Luise Lee


My first exposure to the game of bridge is a typical story that I’m sure you’ve heard before…  Mom, Dad, Grandma and Grandpa are all sitting around a card table: from the outside looking in, it appears to be quite a normal friendly evening game of cards.  That couldn’t have been further from the truth.  Bickering, shouting, arguing over bidding, declarer play, defense, scoring, closely followed by insults, tears, cards flying across the table — this was all par for the course on any given night.  I often wondered, why do they bother to play this game?  They can’t possibly be enjoying these evenings of conflict…  Could they? 


My father tried on numerous occasions to teach me the game.  “He must be joking” I would silently reply.  Why would I possibly want to subject myself to that criticism, judgments, ridicule and nit-picking?  I  successfully dodged any attempts he had at assimilating me into the wonderful world of bridge. 


So why now, after almost 20 years, do I find myself strangely drawn to the game?  I resisted for a long time, and it took a lot of exposure to steer me back into the positive.  The comradery at University of my fellow Mathies always looking for a fourth wasn’t enough.  My insane competitive nature and love of playing cards wasn’t enough.  Marrying into a bridge playing family wasn’t enough.  Not even the constant feeling of being left out of conversations over dinner starting with: “you hold…  the auction thus far is… what do you bid?”  was enough. 

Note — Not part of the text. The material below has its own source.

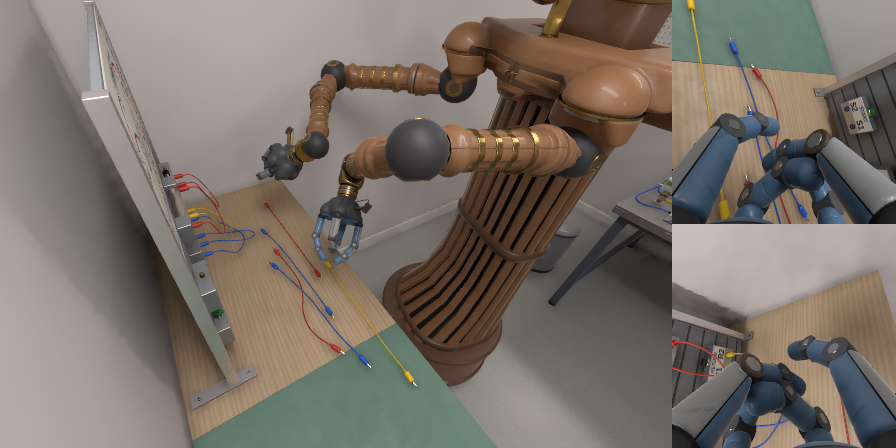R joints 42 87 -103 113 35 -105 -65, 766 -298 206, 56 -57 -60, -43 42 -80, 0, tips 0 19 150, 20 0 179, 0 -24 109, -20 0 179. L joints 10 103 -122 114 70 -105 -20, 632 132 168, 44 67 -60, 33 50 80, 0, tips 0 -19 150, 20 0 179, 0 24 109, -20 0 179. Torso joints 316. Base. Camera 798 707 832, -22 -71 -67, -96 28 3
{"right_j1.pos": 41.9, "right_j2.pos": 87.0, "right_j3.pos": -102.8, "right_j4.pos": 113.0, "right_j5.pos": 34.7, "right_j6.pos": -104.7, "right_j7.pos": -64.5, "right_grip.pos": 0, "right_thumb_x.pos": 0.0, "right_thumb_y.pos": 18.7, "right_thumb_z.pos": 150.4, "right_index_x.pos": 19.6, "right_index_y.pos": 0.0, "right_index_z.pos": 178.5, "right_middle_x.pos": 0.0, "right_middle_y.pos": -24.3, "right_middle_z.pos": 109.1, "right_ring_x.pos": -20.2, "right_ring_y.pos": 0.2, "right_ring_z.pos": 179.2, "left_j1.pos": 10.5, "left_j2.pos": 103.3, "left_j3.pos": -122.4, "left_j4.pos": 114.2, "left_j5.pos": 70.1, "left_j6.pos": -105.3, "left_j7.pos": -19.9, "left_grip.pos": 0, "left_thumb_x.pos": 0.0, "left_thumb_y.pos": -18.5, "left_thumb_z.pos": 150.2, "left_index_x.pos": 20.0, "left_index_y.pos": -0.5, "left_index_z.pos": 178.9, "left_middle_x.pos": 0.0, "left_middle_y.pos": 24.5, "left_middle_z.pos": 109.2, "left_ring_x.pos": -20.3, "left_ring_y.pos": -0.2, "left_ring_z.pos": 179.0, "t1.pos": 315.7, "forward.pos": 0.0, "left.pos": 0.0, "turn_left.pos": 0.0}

So what tipped the scale?  I think the combination of all of the above, plus the added desire to restore my brain to its original liveliness and vigor after the mind-numbing haze of pregnancy and motherhood. 


I have resisted for so long… but now I realize that resistance is futile.  In spite of my past efforts to avoid it, I am becoming a bridge player.  If I am going to learn the game anyway, I might as well surrender completely and do it properly.  

I guess the first question I need to answer is who will be my teacher?


Sally SparrowOctober 24th, 2008 at 10:18 pm

I am so excited Luise! We can learn bridge together!! Linda, what do you think?

Judy Kay-WolffOctober 25th, 2008 at 8:19 am

Luise, you will never regret it. Welcome to the game that has addicted millions of people

all over the globe. Soon you will understand the early conversations witnessed at your

dinner table as a youngster. Your observations and reactions were not uncommon. Bridge devotees speak their own language and live in a world of their own (so it appears to others). And, though there are stumbling blocks along the way — it is well worth the effort. There’s no other game like it! Go for it!!!!!!

Luise LeeOctober 27th, 2008 at 9:57 am

Thanks for the encouragement, Judy. I do have a lot of supportive people around me (and great bridge players, I might add), so we’ll see how everything pans out. I know that with a lot of study, of practice and dedication, I have the potential to be a great bridge player. I am looking forward to the adventure.

RosanneAugust 7th, 2012 at 6:56 pm

I thought I was going to find a comrade in the “I hate Bridge” club. But it looks like you have changed your mind. I, unfortunately, have not. Card counting, finessing, partner’s being angry at wrong play, bidding mistakes have made me realize that this is just not for me.

Eddie JerkmanSeptember 30th, 2016 at 9:45 pm

I just started playing bridge — last week. My first thoughts were: points, who gives a f—? Then these old jerks who’d been playing 40 years told me I’m not playing correctly, and I should’ve known (by now) to bid 2 NT, etc etc. It reminded me of all the nerds in college who had very fragile egos…I’ll keep playing, until I find something better to do, like watch the paint dry.